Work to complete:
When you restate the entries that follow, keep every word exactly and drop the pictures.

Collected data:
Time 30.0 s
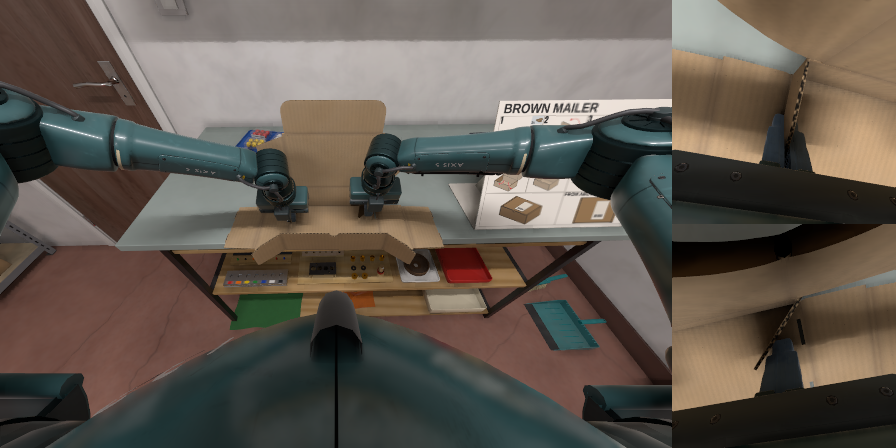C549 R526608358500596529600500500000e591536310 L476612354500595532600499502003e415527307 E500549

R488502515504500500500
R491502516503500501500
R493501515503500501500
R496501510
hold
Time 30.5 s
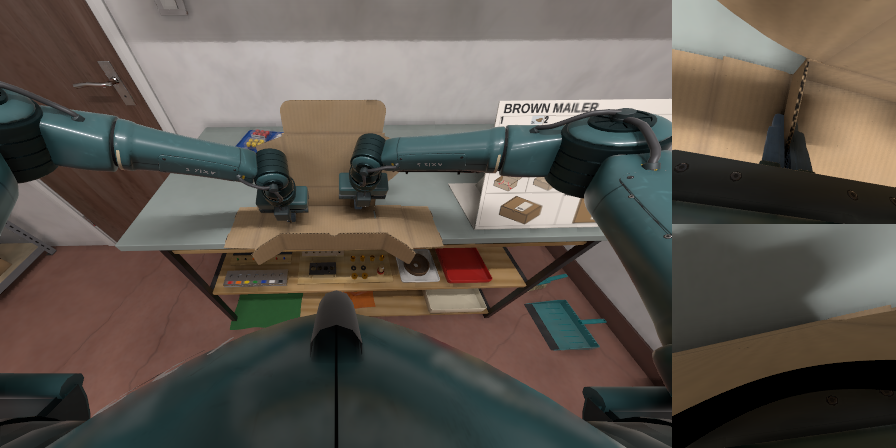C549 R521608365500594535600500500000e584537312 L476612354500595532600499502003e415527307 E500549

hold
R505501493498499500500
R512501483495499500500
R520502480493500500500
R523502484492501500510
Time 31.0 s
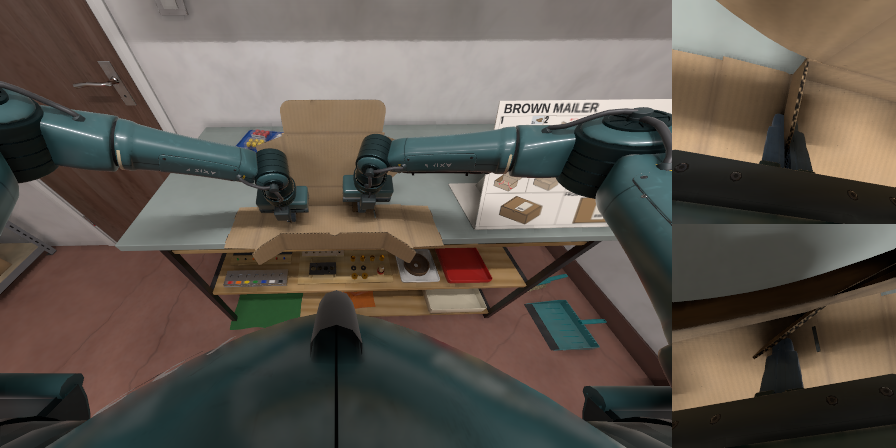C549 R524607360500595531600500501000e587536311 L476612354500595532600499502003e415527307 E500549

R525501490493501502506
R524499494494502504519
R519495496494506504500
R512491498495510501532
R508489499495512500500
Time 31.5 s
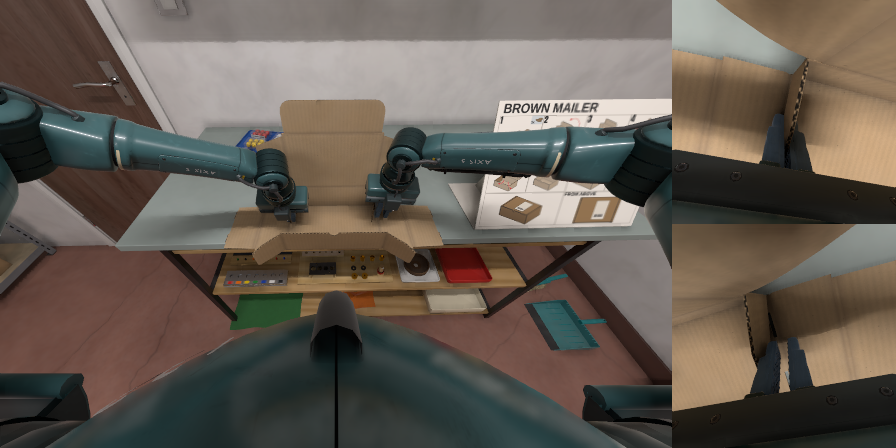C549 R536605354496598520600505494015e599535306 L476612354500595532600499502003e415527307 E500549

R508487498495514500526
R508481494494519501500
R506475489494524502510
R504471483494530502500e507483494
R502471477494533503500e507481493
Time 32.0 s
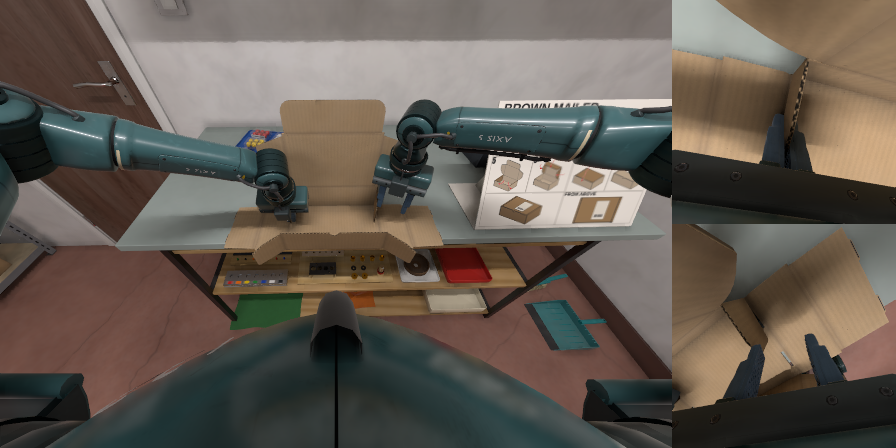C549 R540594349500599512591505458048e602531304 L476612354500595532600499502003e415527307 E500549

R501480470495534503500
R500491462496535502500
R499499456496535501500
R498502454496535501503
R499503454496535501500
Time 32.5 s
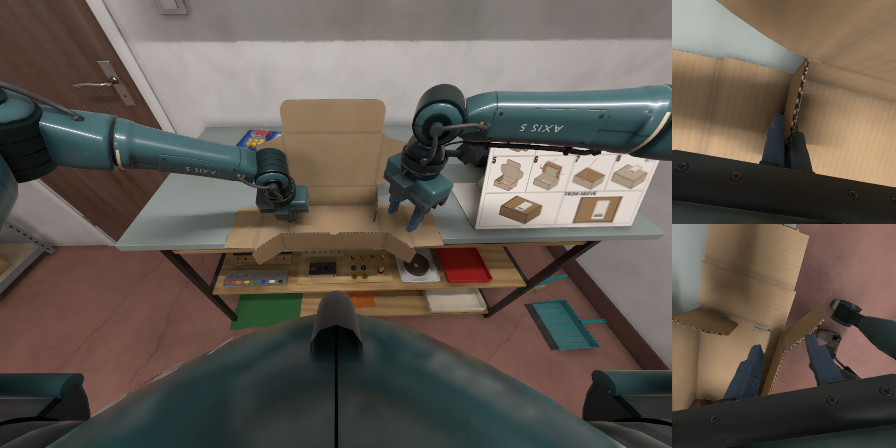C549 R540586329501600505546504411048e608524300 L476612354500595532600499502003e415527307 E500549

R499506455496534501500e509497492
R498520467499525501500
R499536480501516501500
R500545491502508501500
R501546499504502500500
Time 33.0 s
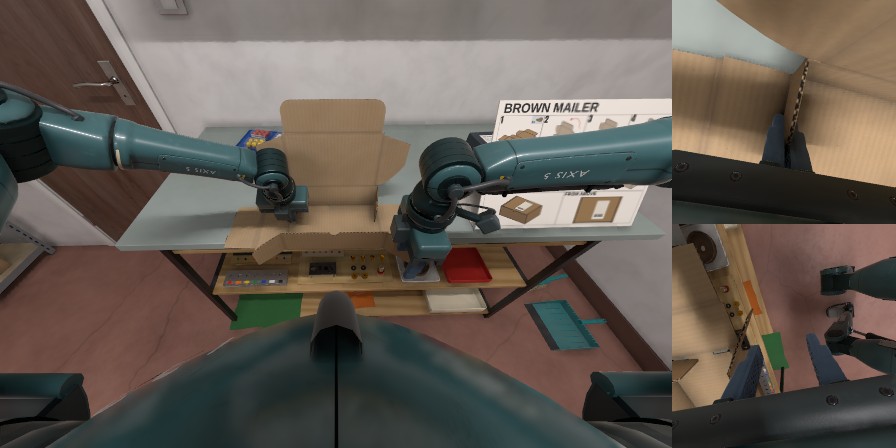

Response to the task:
Time 30.0 s
C549 R526608358500596529600500500000e591536310 L476612354500595532600499502003e415527307 E500549

R488502515504500500500
R491502516503500501500
R493501515503500501500
R496501510
hold
Time 30.5 s
C549 R521608365500594535600500500000e584537312 L476612354500595532600499502003e415527307 E500549

hold
R505501493498499500500
R512501483495499500500
R520502480493500500500
R523502484492501500510
Time 31.0 s
C549 R524607360500595531600500501000e587536311 L476612354500595532600499502003e415527307 E500549

R525501490493501502506
R524499494494502504519
R519495496494506504500
R512491498495510501532
R508489499495512500500
Time 31.5 s
C549 R536605354496598520600505494015e599535306 L476612354500595532600499502003e415527307 E500549

R508487498495514500526
R508481494494519501500
R506475489494524502510
R504471483494530502500e507483494
R502471477494533503500e507481493
Time 32.0 s
C549 R540594349500599512591505458048e602531304 L476612354500595532600499502003e415527307 E500549

R501480470495534503500
R500491462496535502500
R499499456496535501500
R498502454496535501503
R499503454496535501500
Time 32.5 s
C549 R540586329501600505546504411048e608524300 L476612354500595532600499502003e415527307 E500549

R499506455496534501500e509497492
R498520467499525501500
R499536480501516501500
R500545491502508501500
R501546499504502500500
Time 33.0 s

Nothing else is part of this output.